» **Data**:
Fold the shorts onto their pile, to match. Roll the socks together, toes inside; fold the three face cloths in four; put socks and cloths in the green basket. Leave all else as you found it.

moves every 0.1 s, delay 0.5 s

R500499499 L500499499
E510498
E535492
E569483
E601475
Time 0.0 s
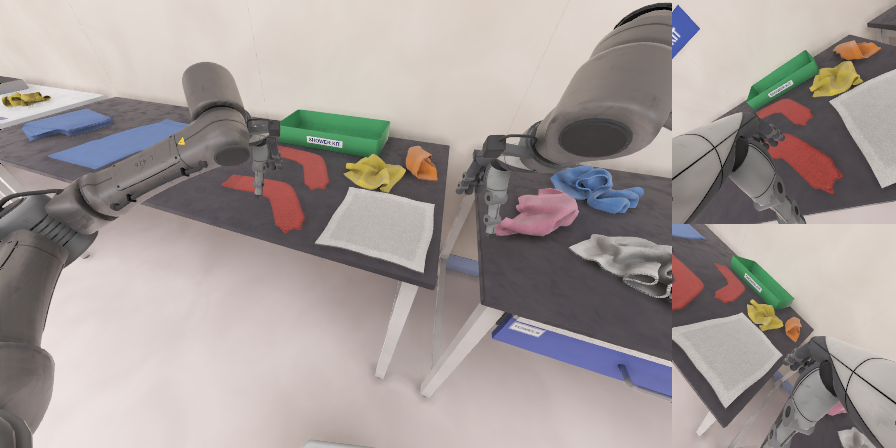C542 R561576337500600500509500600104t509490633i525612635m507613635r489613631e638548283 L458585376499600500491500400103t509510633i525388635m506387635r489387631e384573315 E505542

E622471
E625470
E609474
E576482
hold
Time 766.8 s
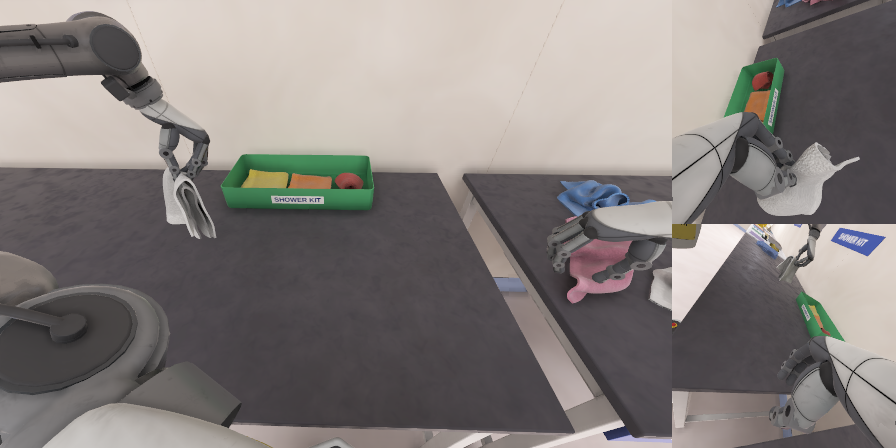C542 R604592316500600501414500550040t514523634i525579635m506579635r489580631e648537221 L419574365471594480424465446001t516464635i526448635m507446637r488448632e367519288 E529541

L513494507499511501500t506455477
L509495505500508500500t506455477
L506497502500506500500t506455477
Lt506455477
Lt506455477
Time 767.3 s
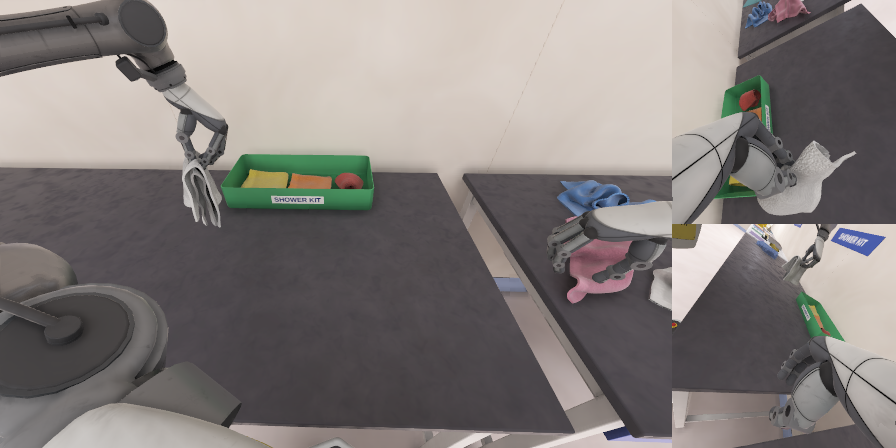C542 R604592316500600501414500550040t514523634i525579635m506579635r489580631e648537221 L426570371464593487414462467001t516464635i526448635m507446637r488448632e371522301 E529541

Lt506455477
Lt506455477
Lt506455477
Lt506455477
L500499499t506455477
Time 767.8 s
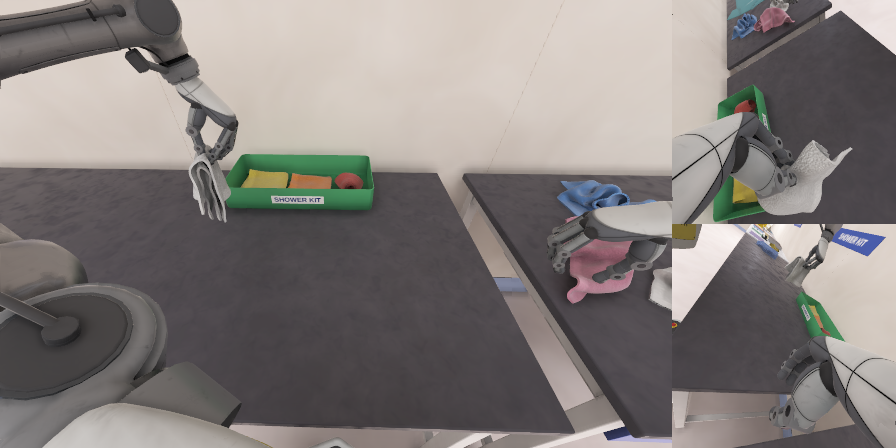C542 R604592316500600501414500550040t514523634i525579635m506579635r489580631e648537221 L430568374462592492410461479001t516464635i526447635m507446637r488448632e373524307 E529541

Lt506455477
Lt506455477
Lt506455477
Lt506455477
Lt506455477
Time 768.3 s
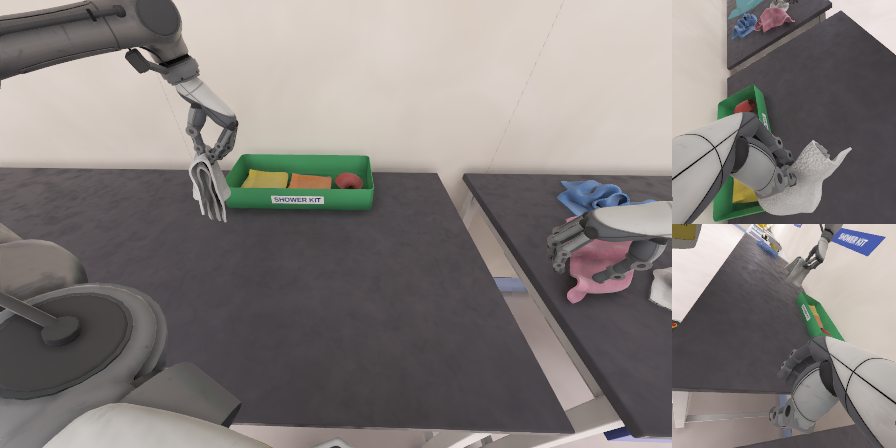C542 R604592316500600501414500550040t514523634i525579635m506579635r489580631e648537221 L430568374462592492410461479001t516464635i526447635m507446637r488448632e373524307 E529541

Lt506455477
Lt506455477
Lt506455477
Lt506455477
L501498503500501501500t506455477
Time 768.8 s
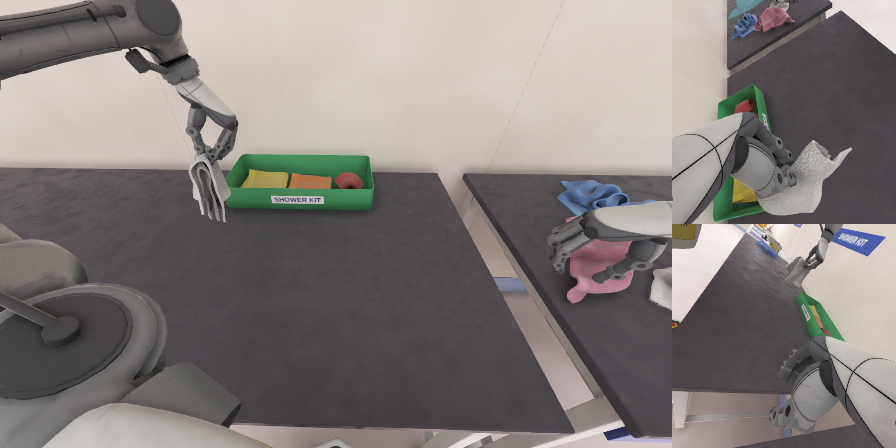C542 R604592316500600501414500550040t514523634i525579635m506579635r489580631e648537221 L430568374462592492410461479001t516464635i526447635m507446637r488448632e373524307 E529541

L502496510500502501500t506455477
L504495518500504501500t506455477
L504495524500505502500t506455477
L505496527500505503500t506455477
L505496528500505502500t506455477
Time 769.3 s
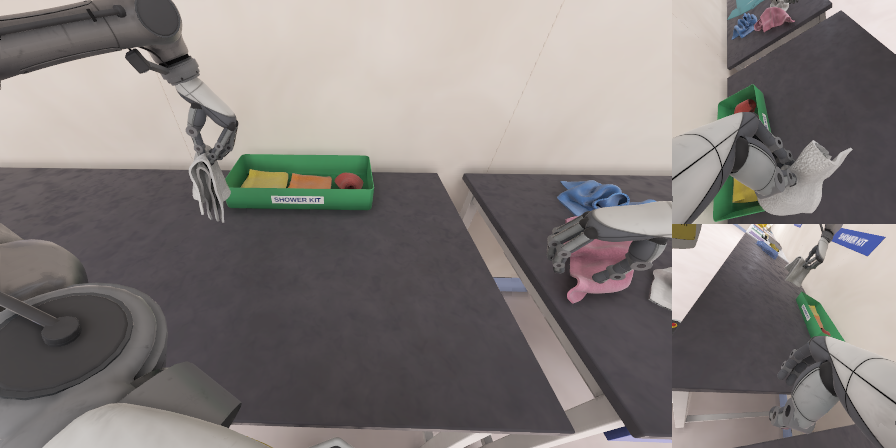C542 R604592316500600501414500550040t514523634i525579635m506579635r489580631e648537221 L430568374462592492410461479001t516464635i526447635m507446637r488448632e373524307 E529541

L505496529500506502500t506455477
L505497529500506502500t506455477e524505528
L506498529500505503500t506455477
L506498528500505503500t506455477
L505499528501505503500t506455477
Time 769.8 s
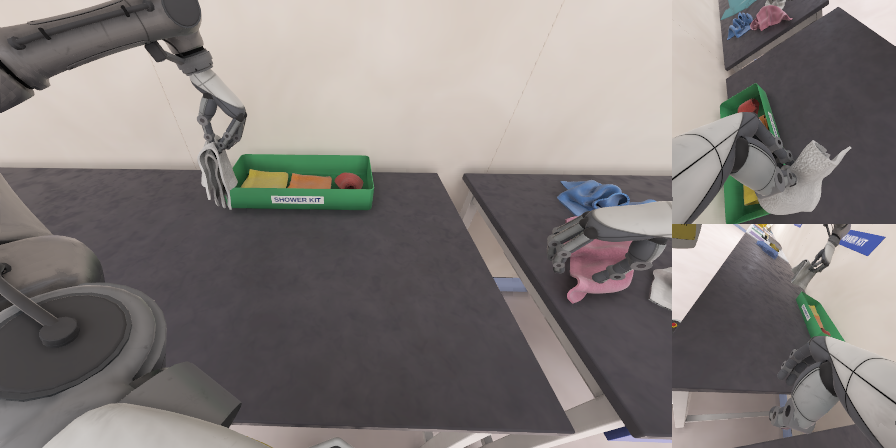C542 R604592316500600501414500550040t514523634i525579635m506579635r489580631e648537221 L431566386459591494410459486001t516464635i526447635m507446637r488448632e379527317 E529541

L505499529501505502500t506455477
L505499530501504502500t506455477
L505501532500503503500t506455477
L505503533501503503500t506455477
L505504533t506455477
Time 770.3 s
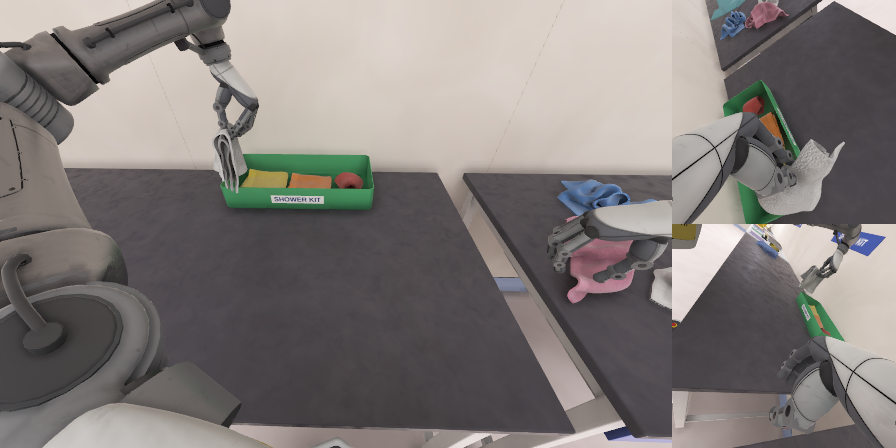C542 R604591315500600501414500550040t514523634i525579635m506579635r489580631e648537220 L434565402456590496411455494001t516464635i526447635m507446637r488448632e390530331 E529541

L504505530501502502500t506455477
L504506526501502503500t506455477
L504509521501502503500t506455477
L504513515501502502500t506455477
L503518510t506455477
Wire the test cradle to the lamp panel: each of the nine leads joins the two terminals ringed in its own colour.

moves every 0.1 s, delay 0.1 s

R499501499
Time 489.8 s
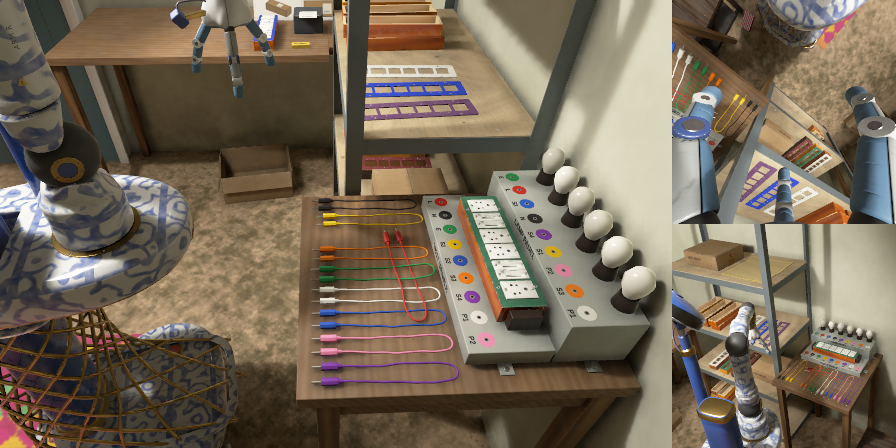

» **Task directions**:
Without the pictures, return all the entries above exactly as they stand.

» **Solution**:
Fold the shorts onto their pile, to match. Roll the socks together, toes inside; fold the three face cloths in four; put socks and cloths in the green basket. Leave all else as you found it.

moves every 0.1 s, delay 0.5 s

R500499499 L500499499
E510498
E535492
E569483
E601475
Time 0.0 s
C542 R561576337500600500509500600104t509490633i525612635m507613635r489613631e638548283 L458585376499600500491500400103t509510633i525388635m506387635r489387631e384573315 E505542

E622471
E625470
E609474
E576482
hold
Time 766.8 s
C542 R604592316500600501414500550040t514523634i525579635m506579635r489580631e648537221 L419574365471594480424465446001t516464635i526448635m507446637r488448632e367519288 E529541

L513494507499511501500t506455477
L509495505500508500500t506455477
L506497502500506500500t506455477
Lt506455477
Lt506455477
Time 767.3 s
C542 R604592316500600501414500550040t514523634i525579635m506579635r489580631e648537221 L426570371464593487414462467001t516464635i526448635m507446637r488448632e371522301 E529541

Lt506455477
Lt506455477
Lt506455477
Lt506455477
L500499499t506455477
Time 767.8 s
C542 R604592316500600501414500550040t514523634i525579635m506579635r489580631e648537221 L430568374462592492410461479001t516464635i526447635m507446637r488448632e373524307 E529541

Lt506455477
Lt506455477
Lt506455477
Lt506455477
Lt506455477
Time 768.3 s
C542 R604592316500600501414500550040t514523634i525579635m506579635r489580631e648537221 L430568374462592492410461479001t516464635i526447635m507446637r488448632e373524307 E529541

Lt506455477
Lt506455477
Lt506455477
Lt506455477
L501498503500501501500t506455477
Time 768.8 s
C542 R604592316500600501414500550040t514523634i525579635m506579635r489580631e648537221 L430568374462592492410461479001t516464635i526447635m507446637r488448632e373524307 E529541

L502496510500502501500t506455477
L504495518500504501500t506455477
L504495524500505502500t506455477
L505496527500505503500t506455477
L505496528500505502500t506455477
Time 769.3 s
C542 R604592316500600501414500550040t514523634i525579635m506579635r489580631e648537221 L430568374462592492410461479001t516464635i526447635m507446637r488448632e373524307 E529541

L505496529500506502500t506455477
L505497529500506502500t506455477e524505528
L506498529500505503500t506455477
L506498528500505503500t506455477
L505499528501505503500t506455477
Time 769.8 s
C542 R604592316500600501414500550040t514523634i525579635m506579635r489580631e648537221 L431566386459591494410459486001t516464635i526447635m507446637r488448632e379527317 E529541

L505499529501505502500t506455477
L505499530501504502500t506455477
L505501532500503503500t506455477
L505503533501503503500t506455477
L505504533t506455477
Time 770.3 s
C542 R604591315500600501414500550040t514523634i525579635m506579635r489580631e648537220 L434565402456590496411455494001t516464635i526447635m507446637r488448632e390530331 E529541

L504505530501502502500t506455477
L504506526501502503500t506455477
L504509521501502503500t506455477
L504513515501502502500t506455477
L503518510t506455477
Wire the test cradle to the lamp panel: each of the nine leads joins the two terminals ringed in its own colour.

moves every 0.1 s, delay 0.1 s

R499501499
Time 489.8 s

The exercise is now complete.